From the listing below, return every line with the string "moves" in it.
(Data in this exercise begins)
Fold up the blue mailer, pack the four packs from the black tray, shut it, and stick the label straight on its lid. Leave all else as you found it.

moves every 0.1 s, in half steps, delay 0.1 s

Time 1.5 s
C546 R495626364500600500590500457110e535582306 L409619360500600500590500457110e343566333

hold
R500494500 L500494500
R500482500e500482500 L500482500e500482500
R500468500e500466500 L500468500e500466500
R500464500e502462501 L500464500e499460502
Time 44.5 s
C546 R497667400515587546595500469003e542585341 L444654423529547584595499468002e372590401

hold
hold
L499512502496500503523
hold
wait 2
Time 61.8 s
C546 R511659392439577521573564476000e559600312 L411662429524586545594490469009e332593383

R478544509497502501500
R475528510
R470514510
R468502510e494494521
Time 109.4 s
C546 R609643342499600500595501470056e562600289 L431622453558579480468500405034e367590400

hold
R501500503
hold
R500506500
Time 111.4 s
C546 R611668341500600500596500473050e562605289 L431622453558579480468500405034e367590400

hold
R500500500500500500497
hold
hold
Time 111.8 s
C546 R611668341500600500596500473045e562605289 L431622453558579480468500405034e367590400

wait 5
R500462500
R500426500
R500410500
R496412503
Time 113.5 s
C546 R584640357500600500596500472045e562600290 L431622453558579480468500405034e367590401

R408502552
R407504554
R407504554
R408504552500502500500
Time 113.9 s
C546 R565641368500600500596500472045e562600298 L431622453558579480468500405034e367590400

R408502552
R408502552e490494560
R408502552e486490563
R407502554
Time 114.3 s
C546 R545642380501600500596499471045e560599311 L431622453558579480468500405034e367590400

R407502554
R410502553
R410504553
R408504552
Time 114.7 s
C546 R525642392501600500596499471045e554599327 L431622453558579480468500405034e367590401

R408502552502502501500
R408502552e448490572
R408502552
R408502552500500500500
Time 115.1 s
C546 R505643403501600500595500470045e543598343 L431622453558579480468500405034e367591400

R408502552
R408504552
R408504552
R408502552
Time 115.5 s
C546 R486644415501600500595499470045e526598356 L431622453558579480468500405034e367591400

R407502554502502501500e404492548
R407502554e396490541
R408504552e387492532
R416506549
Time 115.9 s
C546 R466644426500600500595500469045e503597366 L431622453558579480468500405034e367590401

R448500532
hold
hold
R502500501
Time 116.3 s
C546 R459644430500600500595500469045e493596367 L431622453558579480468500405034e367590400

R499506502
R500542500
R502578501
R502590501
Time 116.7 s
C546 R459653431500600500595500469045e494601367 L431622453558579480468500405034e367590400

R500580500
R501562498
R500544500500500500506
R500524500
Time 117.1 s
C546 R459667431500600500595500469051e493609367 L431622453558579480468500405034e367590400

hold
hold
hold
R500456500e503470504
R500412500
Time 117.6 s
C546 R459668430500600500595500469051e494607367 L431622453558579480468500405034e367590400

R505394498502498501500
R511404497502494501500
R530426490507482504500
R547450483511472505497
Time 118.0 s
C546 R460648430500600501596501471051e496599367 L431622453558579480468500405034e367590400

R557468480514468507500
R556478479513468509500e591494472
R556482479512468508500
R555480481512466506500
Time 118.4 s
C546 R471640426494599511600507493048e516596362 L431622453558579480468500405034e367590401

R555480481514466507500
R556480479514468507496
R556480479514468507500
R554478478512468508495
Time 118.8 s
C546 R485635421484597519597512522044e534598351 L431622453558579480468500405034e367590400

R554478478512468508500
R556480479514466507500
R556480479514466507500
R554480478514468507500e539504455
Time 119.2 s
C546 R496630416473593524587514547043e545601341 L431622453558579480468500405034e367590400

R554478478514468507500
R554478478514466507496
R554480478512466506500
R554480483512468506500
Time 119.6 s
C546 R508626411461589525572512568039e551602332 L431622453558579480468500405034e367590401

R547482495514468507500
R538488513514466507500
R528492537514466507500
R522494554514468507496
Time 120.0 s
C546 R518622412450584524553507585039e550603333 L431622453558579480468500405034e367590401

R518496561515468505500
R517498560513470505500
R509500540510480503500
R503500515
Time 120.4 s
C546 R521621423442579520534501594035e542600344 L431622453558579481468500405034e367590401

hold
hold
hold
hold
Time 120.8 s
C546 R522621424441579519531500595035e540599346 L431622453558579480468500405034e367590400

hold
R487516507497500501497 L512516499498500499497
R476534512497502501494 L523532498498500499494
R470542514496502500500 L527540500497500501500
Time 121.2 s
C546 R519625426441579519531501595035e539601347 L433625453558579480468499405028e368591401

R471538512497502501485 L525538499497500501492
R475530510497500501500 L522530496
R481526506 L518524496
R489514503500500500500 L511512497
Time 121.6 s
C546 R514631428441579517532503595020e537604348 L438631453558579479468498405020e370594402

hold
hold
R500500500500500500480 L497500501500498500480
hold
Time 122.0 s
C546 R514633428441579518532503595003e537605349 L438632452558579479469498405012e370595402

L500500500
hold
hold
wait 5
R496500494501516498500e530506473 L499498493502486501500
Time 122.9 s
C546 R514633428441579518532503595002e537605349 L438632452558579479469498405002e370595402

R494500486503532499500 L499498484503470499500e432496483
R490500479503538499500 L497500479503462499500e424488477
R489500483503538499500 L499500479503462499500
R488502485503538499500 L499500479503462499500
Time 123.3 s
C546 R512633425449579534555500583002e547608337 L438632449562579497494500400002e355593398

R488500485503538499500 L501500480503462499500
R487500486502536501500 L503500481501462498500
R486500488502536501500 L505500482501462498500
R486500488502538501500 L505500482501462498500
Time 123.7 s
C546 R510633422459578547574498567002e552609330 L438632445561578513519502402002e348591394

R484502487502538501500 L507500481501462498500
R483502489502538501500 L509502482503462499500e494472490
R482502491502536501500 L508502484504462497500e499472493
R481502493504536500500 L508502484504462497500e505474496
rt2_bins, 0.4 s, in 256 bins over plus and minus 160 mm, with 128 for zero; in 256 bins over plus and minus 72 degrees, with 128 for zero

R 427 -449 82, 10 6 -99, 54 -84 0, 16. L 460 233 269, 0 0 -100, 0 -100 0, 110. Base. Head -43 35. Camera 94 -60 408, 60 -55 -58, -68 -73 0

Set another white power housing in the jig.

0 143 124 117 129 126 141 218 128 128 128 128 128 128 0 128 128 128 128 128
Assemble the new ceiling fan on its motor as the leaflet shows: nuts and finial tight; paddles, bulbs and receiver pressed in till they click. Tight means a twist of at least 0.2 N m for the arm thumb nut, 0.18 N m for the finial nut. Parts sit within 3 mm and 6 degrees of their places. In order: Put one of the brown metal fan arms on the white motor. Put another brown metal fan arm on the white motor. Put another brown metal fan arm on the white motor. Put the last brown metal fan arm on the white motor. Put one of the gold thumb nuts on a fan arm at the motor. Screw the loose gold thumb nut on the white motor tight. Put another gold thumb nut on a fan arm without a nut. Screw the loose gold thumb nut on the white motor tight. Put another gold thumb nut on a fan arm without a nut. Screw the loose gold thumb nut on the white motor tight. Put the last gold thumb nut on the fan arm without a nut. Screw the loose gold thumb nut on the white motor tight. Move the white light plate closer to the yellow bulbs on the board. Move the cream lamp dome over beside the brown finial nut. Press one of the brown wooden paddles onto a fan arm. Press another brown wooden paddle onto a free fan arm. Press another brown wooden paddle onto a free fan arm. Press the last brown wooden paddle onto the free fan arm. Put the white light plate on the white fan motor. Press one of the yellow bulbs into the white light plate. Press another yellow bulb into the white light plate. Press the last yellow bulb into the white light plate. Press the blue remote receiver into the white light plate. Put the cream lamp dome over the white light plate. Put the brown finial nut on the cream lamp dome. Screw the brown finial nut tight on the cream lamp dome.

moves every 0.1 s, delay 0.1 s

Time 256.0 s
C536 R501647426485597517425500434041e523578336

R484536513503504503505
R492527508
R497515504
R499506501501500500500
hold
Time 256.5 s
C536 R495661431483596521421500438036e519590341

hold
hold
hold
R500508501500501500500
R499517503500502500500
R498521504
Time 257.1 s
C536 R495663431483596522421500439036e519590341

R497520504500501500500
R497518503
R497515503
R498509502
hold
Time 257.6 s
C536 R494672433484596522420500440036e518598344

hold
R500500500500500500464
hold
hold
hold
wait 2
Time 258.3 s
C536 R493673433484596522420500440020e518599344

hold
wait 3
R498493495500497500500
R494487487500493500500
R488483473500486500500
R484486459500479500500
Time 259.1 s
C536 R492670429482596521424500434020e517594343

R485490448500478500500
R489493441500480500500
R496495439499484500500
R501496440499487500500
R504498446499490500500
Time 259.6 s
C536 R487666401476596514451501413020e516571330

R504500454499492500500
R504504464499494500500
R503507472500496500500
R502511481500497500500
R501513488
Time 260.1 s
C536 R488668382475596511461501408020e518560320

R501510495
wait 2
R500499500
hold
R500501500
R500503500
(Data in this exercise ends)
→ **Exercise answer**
moves every 0.1 s, in half steps, delay 0.1 s
moves every 0.1 s, delay 0.1 s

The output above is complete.